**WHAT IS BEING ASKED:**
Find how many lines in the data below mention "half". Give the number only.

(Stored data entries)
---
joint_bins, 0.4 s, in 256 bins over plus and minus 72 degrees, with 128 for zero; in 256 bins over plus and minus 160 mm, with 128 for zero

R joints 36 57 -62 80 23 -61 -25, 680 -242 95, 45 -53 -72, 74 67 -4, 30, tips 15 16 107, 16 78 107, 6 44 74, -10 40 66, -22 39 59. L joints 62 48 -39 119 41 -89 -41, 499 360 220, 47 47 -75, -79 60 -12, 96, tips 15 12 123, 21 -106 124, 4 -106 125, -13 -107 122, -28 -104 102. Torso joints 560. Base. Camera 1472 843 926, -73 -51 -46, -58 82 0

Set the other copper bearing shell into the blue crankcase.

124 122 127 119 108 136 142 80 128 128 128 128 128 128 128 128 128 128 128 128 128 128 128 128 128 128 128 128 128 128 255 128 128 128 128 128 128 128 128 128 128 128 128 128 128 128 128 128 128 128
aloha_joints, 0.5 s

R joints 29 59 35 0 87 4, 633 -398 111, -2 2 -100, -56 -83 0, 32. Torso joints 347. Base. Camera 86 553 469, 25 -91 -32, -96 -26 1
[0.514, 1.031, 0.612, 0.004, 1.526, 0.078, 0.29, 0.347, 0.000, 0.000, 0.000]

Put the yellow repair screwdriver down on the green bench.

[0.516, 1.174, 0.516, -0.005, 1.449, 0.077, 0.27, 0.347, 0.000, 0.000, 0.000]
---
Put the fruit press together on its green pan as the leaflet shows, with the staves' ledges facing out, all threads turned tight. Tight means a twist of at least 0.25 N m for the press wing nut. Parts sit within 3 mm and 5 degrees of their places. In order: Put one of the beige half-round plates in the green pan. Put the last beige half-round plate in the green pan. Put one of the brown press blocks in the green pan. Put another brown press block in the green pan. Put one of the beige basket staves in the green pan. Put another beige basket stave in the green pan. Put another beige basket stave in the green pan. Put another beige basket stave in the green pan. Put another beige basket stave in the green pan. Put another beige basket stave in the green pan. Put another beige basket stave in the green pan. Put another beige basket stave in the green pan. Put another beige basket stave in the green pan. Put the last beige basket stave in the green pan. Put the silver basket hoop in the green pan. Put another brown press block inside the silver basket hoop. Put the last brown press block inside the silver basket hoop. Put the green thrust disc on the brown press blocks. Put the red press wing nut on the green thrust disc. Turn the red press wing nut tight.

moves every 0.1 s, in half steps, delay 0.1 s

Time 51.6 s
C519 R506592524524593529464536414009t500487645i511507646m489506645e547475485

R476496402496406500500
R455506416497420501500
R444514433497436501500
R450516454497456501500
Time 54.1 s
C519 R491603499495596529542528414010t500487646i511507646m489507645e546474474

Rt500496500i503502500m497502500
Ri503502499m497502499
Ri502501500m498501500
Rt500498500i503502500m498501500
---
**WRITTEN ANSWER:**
2